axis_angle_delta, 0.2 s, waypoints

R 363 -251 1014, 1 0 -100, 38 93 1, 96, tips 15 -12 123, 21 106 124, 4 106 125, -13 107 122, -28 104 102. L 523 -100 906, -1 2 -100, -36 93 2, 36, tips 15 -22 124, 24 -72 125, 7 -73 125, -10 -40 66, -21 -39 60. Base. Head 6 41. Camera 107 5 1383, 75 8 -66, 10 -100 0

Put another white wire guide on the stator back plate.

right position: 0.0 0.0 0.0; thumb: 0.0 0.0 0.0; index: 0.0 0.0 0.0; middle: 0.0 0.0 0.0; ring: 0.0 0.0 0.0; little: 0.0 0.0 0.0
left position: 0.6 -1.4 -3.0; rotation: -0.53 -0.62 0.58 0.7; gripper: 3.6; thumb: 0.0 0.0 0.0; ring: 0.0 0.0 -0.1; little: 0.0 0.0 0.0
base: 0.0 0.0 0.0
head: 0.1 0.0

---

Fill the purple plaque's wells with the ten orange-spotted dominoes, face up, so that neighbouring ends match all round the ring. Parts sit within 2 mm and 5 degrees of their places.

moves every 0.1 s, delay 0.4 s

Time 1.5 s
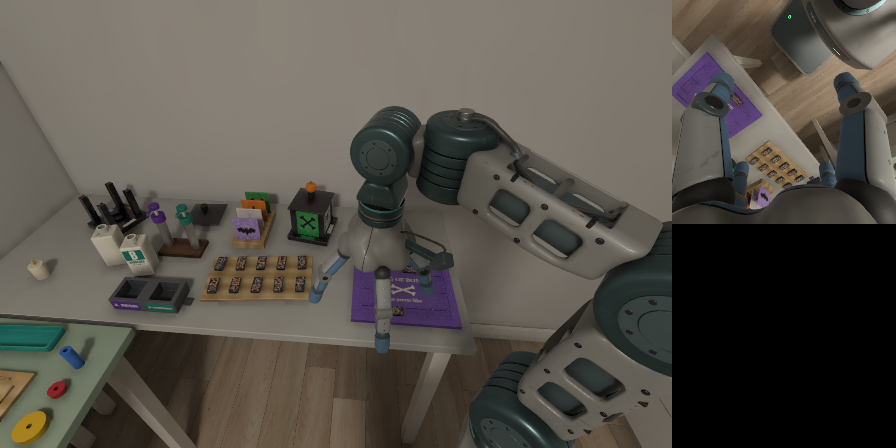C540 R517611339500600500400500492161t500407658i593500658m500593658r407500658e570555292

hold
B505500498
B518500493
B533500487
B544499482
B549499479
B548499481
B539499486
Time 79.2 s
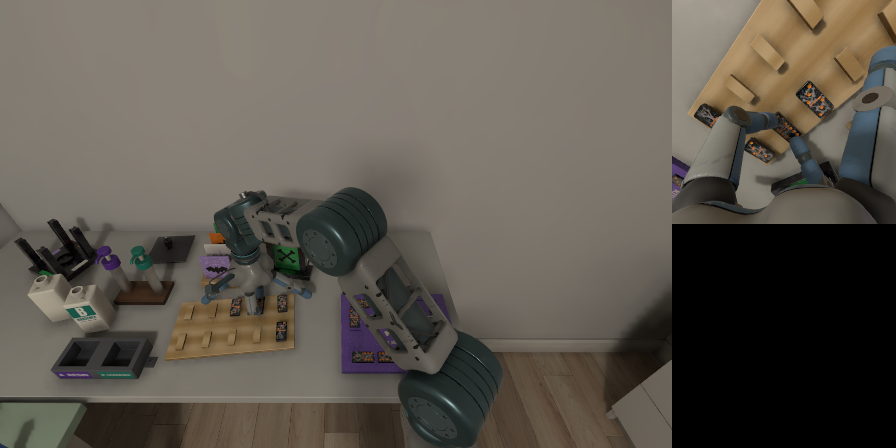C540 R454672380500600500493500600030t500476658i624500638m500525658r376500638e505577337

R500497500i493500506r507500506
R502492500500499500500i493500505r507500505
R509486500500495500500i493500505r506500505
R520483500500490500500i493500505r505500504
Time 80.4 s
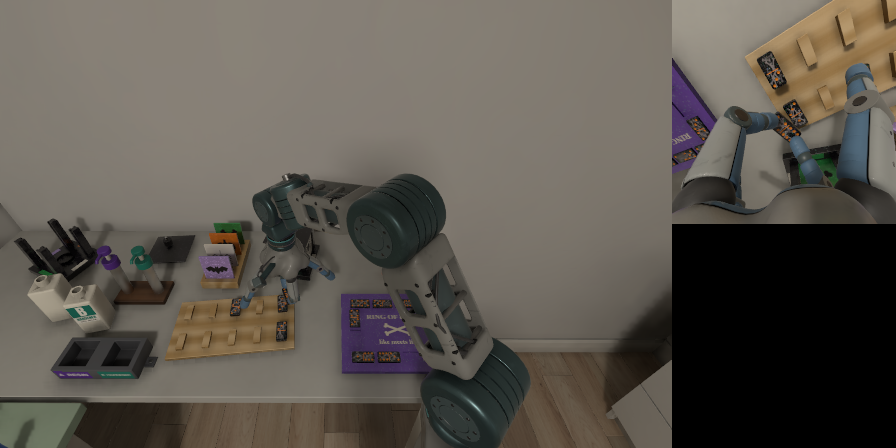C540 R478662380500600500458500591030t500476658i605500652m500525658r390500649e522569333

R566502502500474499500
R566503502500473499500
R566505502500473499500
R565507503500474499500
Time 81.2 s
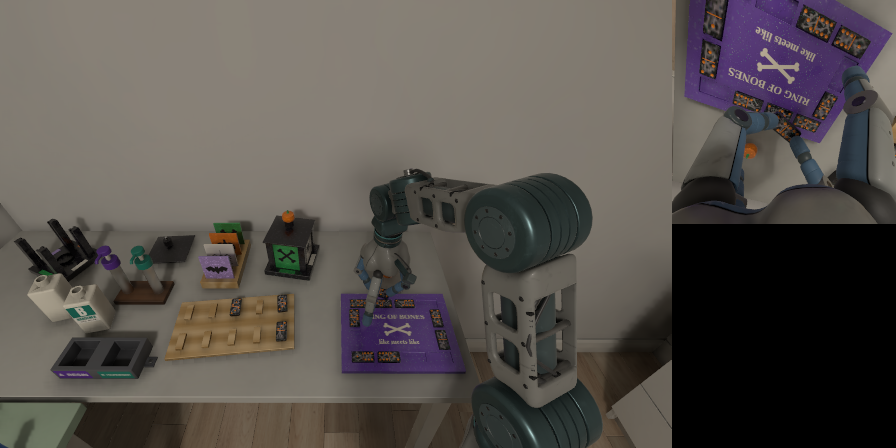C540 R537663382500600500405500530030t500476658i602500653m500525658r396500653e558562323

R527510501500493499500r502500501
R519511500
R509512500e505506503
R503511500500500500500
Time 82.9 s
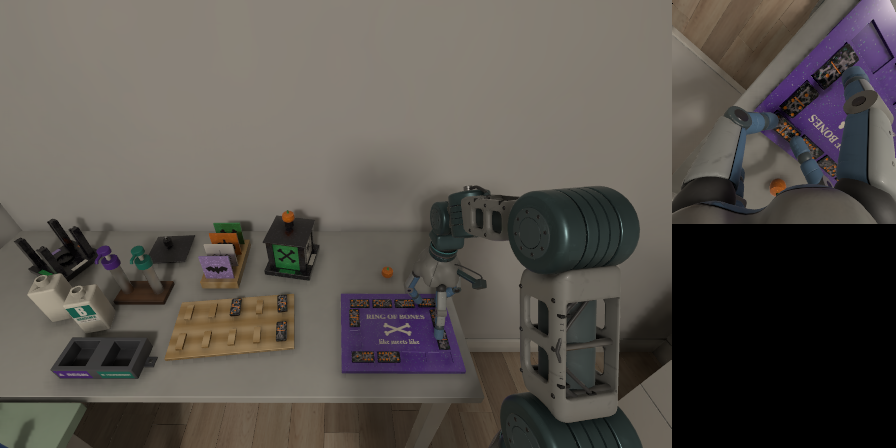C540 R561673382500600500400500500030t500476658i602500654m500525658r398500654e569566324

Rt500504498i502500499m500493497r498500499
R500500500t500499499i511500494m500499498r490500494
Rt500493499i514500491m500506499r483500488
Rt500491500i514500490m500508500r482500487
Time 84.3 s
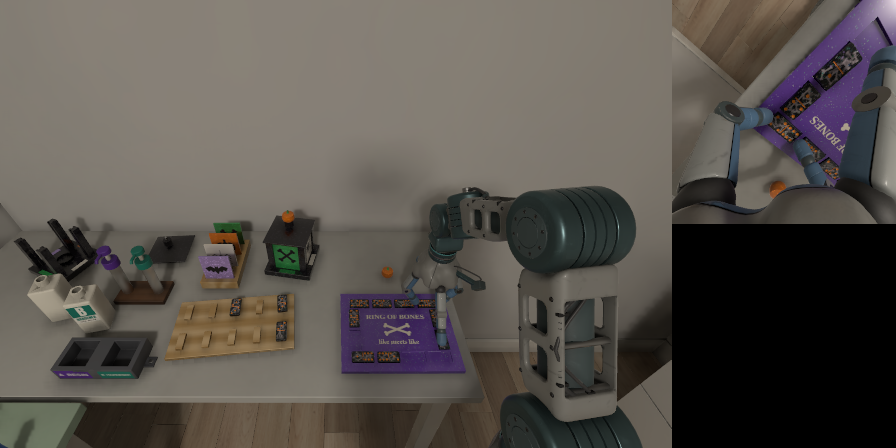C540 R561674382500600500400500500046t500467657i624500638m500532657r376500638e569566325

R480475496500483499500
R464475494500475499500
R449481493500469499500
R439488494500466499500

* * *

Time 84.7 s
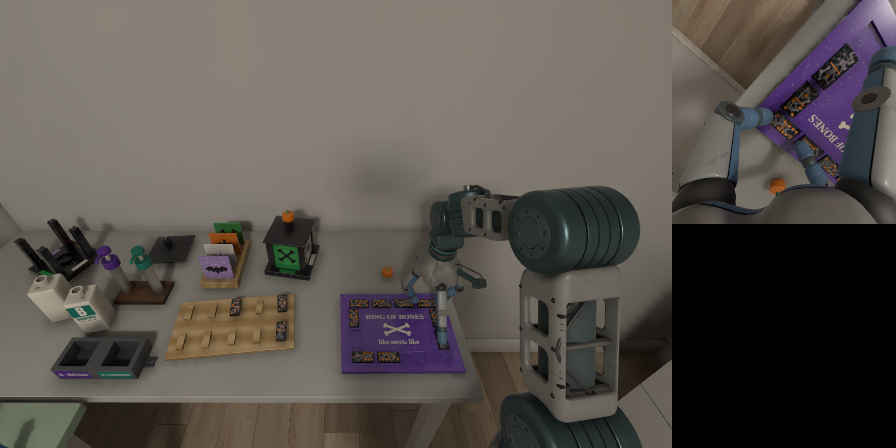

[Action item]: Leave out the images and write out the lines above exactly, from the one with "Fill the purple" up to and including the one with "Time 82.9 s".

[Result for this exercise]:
Fill the purple plaque's wells with the ten orange-spotted dominoes, face up, so that neighbouring ends match all round the ring. Parts sit within 2 mm and 5 degrees of their places.

moves every 0.1 s, delay 0.4 s

Time 1.5 s
C540 R517611339500600500400500492161t500407658i593500658m500593658r407500658e570555292

hold
B505500498
B518500493
B533500487
B544499482
B549499479
B548499481
B539499486
Time 79.2 s
C540 R454672380500600500493500600030t500476658i624500638m500525658r376500638e505577337

R500497500i493500506r507500506
R502492500500499500500i493500505r507500505
R509486500500495500500i493500505r506500505
R520483500500490500500i493500505r505500504
Time 80.4 s
C540 R478662380500600500458500591030t500476658i605500652m500525658r390500649e522569333

R566502502500474499500
R566503502500473499500
R566505502500473499500
R565507503500474499500
Time 81.2 s
C540 R537663382500600500405500530030t500476658i602500653m500525658r396500653e558562323

R527510501500493499500r502500501
R519511500
R509512500e505506503
R503511500500500500500
Time 82.9 s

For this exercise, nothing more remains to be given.